Brig. Gen. Mamuka Kurashvili, a Georgian MoD official who was in charge of overseeing peacekeeping operations, testified on October 28 before the parliamentary commission studying the August war and said that his August 7 remarks on the launch of operations in South Ossetia, describing it as an effort “to restore constitutional order,” were not authorized by superiors and were “impulsive.”
Kurashvili was one of the key people involved in developments on the ground as he was in charge of the Georgian peacekeeping battalion, which was stationed in the region as part of the Joint Peacekeeping Forces (JPKF), which also included a Russian battalion.
Shortly before midnight on August 7, Rustavi 2 TV aired remarks by Kurashvili, saying that the Georgian side was forced to start operations “to restore constitutional order in the entire region” of South Ossetia.
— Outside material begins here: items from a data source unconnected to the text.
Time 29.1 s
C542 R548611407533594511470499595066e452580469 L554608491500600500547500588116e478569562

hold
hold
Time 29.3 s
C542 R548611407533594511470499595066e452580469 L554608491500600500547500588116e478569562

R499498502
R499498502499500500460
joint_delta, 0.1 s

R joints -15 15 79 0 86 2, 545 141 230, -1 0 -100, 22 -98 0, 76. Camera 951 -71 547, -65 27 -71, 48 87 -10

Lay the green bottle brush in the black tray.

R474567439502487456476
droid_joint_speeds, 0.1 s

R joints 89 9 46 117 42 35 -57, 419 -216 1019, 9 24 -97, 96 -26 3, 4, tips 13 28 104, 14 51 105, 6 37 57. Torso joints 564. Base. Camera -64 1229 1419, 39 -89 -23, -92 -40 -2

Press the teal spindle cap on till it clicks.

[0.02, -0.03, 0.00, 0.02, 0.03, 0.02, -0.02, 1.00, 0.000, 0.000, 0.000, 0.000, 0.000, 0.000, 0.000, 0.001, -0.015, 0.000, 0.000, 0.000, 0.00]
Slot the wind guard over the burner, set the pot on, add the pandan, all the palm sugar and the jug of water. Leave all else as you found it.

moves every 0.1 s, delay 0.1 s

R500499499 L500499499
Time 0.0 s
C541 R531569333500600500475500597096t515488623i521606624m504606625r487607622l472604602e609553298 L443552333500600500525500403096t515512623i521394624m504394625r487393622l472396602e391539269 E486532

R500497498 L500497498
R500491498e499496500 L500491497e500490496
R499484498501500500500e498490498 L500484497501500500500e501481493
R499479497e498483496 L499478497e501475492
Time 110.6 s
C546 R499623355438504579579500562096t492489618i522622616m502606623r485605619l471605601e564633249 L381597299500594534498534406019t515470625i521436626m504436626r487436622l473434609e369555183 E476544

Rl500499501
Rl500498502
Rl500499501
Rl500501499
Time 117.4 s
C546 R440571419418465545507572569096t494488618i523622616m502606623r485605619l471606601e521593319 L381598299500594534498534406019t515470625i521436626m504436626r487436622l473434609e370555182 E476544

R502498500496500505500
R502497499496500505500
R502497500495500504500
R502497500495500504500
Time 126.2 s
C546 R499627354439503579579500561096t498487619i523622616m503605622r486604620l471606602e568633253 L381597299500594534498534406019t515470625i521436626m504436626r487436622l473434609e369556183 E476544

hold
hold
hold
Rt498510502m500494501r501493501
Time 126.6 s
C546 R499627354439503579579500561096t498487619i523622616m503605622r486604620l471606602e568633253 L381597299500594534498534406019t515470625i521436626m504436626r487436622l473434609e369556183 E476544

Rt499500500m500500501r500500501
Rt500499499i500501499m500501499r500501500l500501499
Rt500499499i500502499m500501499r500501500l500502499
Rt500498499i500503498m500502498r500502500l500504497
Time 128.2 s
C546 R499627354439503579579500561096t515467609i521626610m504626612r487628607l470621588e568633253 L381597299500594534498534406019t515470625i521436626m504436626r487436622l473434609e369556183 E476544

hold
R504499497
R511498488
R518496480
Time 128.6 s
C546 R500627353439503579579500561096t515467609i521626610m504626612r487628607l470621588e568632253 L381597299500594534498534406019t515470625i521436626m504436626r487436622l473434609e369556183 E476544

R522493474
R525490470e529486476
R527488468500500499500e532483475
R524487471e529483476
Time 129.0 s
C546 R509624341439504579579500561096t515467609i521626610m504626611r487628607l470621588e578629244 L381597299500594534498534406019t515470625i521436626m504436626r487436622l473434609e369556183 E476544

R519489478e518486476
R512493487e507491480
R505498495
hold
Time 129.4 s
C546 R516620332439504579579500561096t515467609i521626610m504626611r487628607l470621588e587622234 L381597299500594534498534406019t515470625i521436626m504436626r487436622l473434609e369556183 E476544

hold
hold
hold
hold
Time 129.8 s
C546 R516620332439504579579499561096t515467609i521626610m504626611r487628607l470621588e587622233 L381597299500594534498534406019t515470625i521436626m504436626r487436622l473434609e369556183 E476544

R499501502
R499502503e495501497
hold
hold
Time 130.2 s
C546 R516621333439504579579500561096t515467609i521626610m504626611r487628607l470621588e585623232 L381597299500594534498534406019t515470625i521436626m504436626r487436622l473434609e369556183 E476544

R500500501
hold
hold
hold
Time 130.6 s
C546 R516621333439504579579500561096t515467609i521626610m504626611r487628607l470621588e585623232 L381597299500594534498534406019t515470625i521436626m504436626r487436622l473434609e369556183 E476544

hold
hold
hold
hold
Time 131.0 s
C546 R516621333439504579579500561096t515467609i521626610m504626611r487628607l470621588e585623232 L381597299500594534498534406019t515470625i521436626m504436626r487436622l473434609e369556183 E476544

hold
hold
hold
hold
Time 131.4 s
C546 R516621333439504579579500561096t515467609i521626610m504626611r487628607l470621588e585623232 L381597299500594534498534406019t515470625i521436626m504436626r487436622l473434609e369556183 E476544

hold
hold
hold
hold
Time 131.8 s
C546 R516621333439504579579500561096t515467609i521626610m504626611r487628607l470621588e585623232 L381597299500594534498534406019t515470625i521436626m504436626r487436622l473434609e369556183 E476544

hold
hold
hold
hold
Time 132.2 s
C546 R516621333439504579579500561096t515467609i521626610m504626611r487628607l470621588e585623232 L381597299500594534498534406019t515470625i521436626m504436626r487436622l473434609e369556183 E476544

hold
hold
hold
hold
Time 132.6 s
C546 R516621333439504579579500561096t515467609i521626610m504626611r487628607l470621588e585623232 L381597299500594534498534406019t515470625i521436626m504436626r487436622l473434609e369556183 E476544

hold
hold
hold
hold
That was the first statement made by a Georgian official indicating that Tbilisi had launched an operation to regain control over the breakaway region. The official Tbilisi line, however, is that the Georgian forces had to respond to an incursion of Russian troops in the region and the goal was to stop Russian aggression and to protect the civilian population of the region. Temur Iakobashvili, the Georgian state minister for reintegration, told the parliamentary commission on October 27 that no such order – “restoration of constitutional order” – had been given by President Saakashvili, and Alexandre Lomaia, the secretary of the National Security Council, told the same commission on the same day that Kurashvili was not “authorized” to make such a statement, which, he said, “itself was not correct in essence.”
“It [the statement] was not agreed with anybody and I had no instruction from anybody [to make that statement],” Kurashvili told the commission on October 28.
Then Kurashvili described the environment in which he made those remarks with a journalist and said “I had just come out from the battle when a journalist approached me... I was confused.”
“The statement was not prepared; I was not ready and made an impulsive statement. If I had been prepared I would have made a different statement,” Kurashvili said and added that he had been reprimanded by the Defense Ministry for making that statement.
In his testimony Kurashvili denied rumors, which were widespread in August, of his arrest as “disinformation.”
He also said that Russian peacekeeper commander Marat Kulakhmetov’s statements made during the early stage of the escalation of the conflict in early August about his inability to control the South Ossetian militias was “a lie.”
Kurashvili was asked by the commission chairman, MP Paata Davitaia, to comment on Russian reports that their peacekeepers “were destroyed” in shelling by the Georgian side. “That is a lie,” Kurashvili responded. “I witnessed with my own eyes the Russian aviation striking their own [Russian peacekeepers’] checkpoints.”
Kurashvili also told the commission that his immediate superior was Zaza Gogava, chief of staff of the Georgian armed force. The commission will listen to Gogava’s testimony later on October 28.